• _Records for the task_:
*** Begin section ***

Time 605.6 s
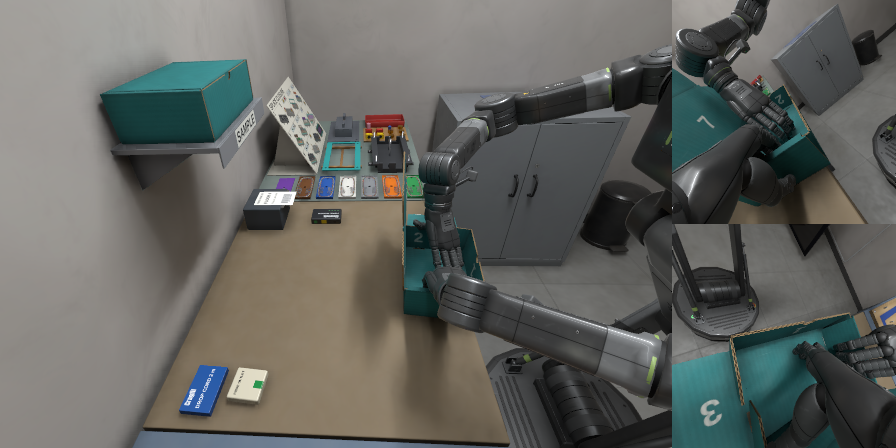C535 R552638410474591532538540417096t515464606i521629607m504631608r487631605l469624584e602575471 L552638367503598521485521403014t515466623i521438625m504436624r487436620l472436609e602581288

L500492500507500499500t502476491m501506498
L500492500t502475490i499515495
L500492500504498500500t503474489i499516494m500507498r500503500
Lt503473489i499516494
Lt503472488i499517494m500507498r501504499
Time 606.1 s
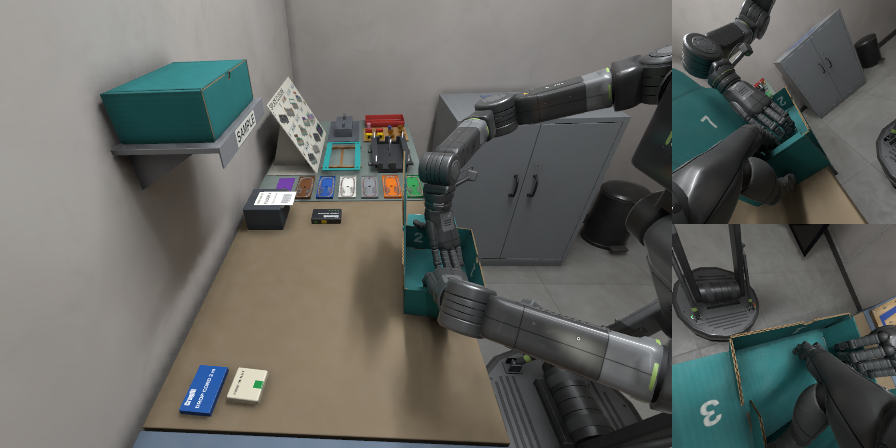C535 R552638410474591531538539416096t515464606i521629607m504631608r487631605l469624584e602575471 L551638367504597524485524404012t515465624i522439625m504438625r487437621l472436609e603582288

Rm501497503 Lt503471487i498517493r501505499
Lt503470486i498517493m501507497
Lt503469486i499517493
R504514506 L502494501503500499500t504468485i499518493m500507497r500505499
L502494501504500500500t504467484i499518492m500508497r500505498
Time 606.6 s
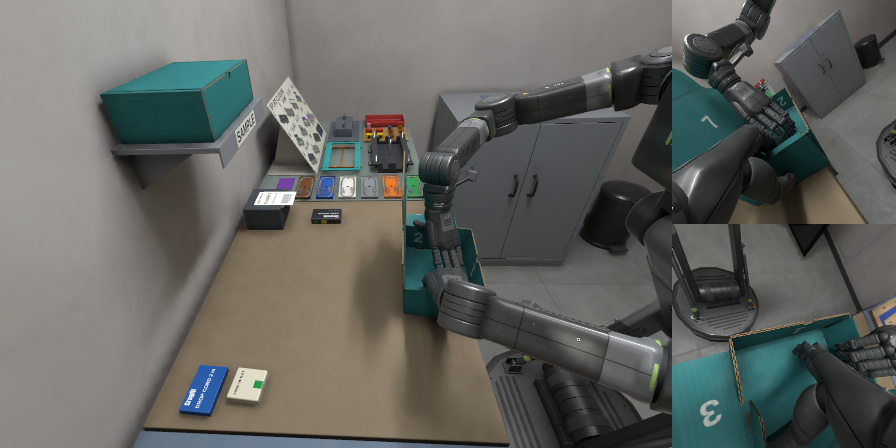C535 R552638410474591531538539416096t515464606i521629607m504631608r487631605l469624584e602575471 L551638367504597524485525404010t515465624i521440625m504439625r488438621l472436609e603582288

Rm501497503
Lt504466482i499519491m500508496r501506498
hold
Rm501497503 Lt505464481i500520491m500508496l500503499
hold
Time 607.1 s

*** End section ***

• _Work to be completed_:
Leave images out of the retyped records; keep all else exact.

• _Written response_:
Time 605.6 s
C535 R552638410474591532538540417096t515464606i521629607m504631608r487631605l469624584e602575471 L552638367503598521485521403014t515466623i521438625m504436624r487436620l472436609e602581288

L500492500507500499500t502476491m501506498
L500492500t502475490i499515495
L500492500504498500500t503474489i499516494m500507498r500503500
Lt503473489i499516494
Lt503472488i499517494m500507498r501504499
Time 606.1 s
C535 R552638410474591531538539416096t515464606i521629607m504631608r487631605l469624584e602575471 L551638367504597524485524404012t515465624i522439625m504438625r487437621l472436609e603582288

Rm501497503 Lt503471487i498517493r501505499
Lt503470486i498517493m501507497
Lt503469486i499517493
R504514506 L502494501503500499500t504468485i499518493m500507497r500505499
L502494501504500500500t504467484i499518492m500508497r500505498
Time 606.6 s
C535 R552638410474591531538539416096t515464606i521629607m504631608r487631605l469624584e602575471 L551638367504597524485525404010t515465624i521440625m504439625r488438621l472436609e603582288

Rm501497503
Lt504466482i499519491m500508496r501506498
hold
Rm501497503 Lt505464481i500520491m500508496l500503499
hold
Time 607.1 s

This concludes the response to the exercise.